Поезд, связывающий Бреслау-Берлин-Кенигсберг, воскресенье 2 марта 1924 года, шесть часов вечера
Мок сидел один в пустом железнодорожном вагоне, который был последним в составе. Он пытался занять свои мысли каким-то иным процессом, чем своим ожиданием трибунала в Кенигсберге, и чем-то другим, кроме топора, который упадет на его шею. Прикованный наручниками к деревянной скамье, он попытался вывернуть шею, чтобы рассмотреть трех угрюмых, молчаливых людей из эскорта. Они сидели в конце большого вагона третьего класса с жесткими, неудобными скамейками, лишенными всех купе.
Сквозь щели в окнах дула в Мока холодная влага. Он ненавидел поездки и поезда. Это ненавистное окружение всегда лишало его уверенности. Так было и сейчас. Он был уже не тюремным королем, а замерзшим, заклятым и жалким преступником, который ехал на свидание с палачом.
Его охранники играли в карты и высмеивали друг друга. Они, должно быть, были очень хорошими коллегами, никто из них не реагировал агрессией на подколы других. Иногда они приглушали голос. Мок догадался, что говорили тогда о нем. Ему хотелось поговорить с ними о чем угодно, чтобы хоть на мгновение отвлечься от снежной грязи за окном и от треугольного капюшона палача с прорезями для глаз. Однако попытки вступить в контакт они пресекли презрительным молчанием. Даже когда он попросил выйти в уборную, один из его охранников пнул к нему горшок, а затем с выражением отвращения на лице вылил содержимое через окно.
Мок дрожал от холода и пытался вспомнить город на Преголе, в котором во время войны провел несколько месяцев в военном госпитале. Однако это не были хорошие воспоминания. Поэтому они не помогли ему заглушить невольные предположения. Близость смерти была в его тюремном царстве чем-то далеким и нереальным. Предчувствие смерти редко охватывает самонадеянных деспотов. Зато в месте расставания, каким являются вокзалы и поезда, в неотапливаемом и воняющем клопами вагоне, оно было чем-то реальным и неизбежным.
У меня впереди еще семнадцать часов, думал он, семь часов езды до Берлина и десять до Кенигсберга на жесткой скамье, к которой я прикован. А потом автомобиль, который отвезет меня на место казни, где его будут ждать топор и пень, в который впитались уже литры крови.
Затихли звуки карточной игры и подшучивания. До его ушей донесся шепот. Он не мог разобрать слов, хотя на мгновение ему показалось, что стражники обсуждают часы и каждый настаивает на том, что его хронометр лучше и точнее. Затем один из них прошел мимо и направился к передней части вагона. Несмотря на постоянное напряжение, Мок почувствовал, что его охватывает сонливость. Когда засыпал, ему показалось, что кто-то накинул ему на голову капюшон на рынке в Кенигсберге. А потом раздался пронзительный скрежет пилы. Однако он не был настолько громким, чтобы лишить его благодати сна.
Разбудили его неподвижность поезда и пронзительный холод. Поезд стоял, а его освещение совсем погасло. Мок свободной рукой достал из кармана пиджака часы. Он нащупал пальцами девятый час. Он проспал два часа.
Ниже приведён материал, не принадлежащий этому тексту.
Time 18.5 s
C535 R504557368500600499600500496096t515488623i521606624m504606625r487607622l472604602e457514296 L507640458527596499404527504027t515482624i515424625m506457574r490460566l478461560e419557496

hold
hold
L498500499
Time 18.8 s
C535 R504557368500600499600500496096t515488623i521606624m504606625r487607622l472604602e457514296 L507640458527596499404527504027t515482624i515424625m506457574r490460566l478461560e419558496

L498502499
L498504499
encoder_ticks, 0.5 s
Он встал со скамьи и потер ладонью онемевшие ягодицы. Он оглядел вагон. Охранников не было. Не было ни пальто, ни шляп. Единственным воспоминанием о его церберах был окованная трость, прицепленная к вешалке. Один из них забыл взять ее, подумал он. Где я? Почему поезд стоит? Где мои охранники?
Он посмотрел в переднюю часть вагона и заметил открытую дверь, через которую падали снежинки. Он переместился к центру вагона, так далеко, что у него заболело окованное запястье руки. Да, он не ошибся. За мокрым и тонким слоем снега снаружи виднелась темная стена леса, отражавшаяся от светлеющего неба. Он понял, что скрежет пилы в его сне на самом деле был скрежетом крюка и железного уха в муфте, соединяющей вагоны. Исчез поезд, исчез предпоследний вагон.
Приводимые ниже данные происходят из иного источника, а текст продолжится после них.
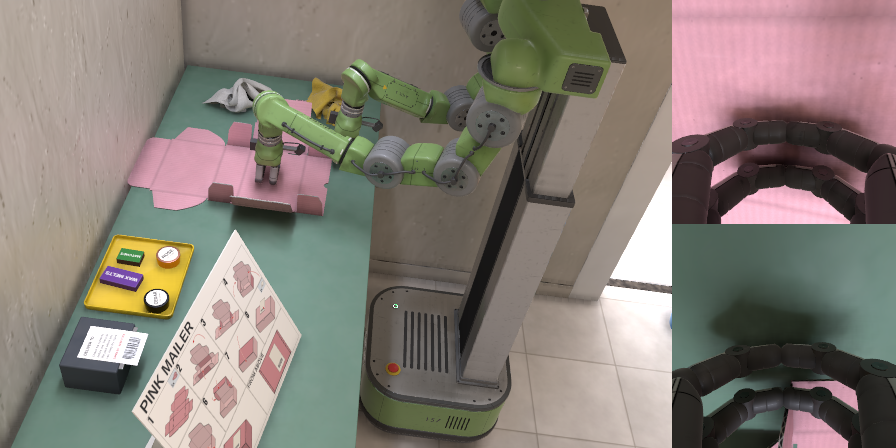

Был только последний, а в нем он — прикованный к скамье узник. Он посмотрел налево и заметил домик обходчика. В одном из окон стояла погасающая керосиновая лампа. В этом слабом сиянии он заметил какое-то движение. Тень за тенью. В сторону поезда шли люди. Они приближались к открытой двери. Один из них поднялся по ступенькам и зажег фонарь. И тут Моку показалось, что сердце разбухло у него в горле. Потому что в свете фонаря он увидел палача. На нем был длинный плащ, высокая треугольная шапка и маска с круглыми стеклянными отверстиями для глаз, удлиненная в форме птичьего клюва.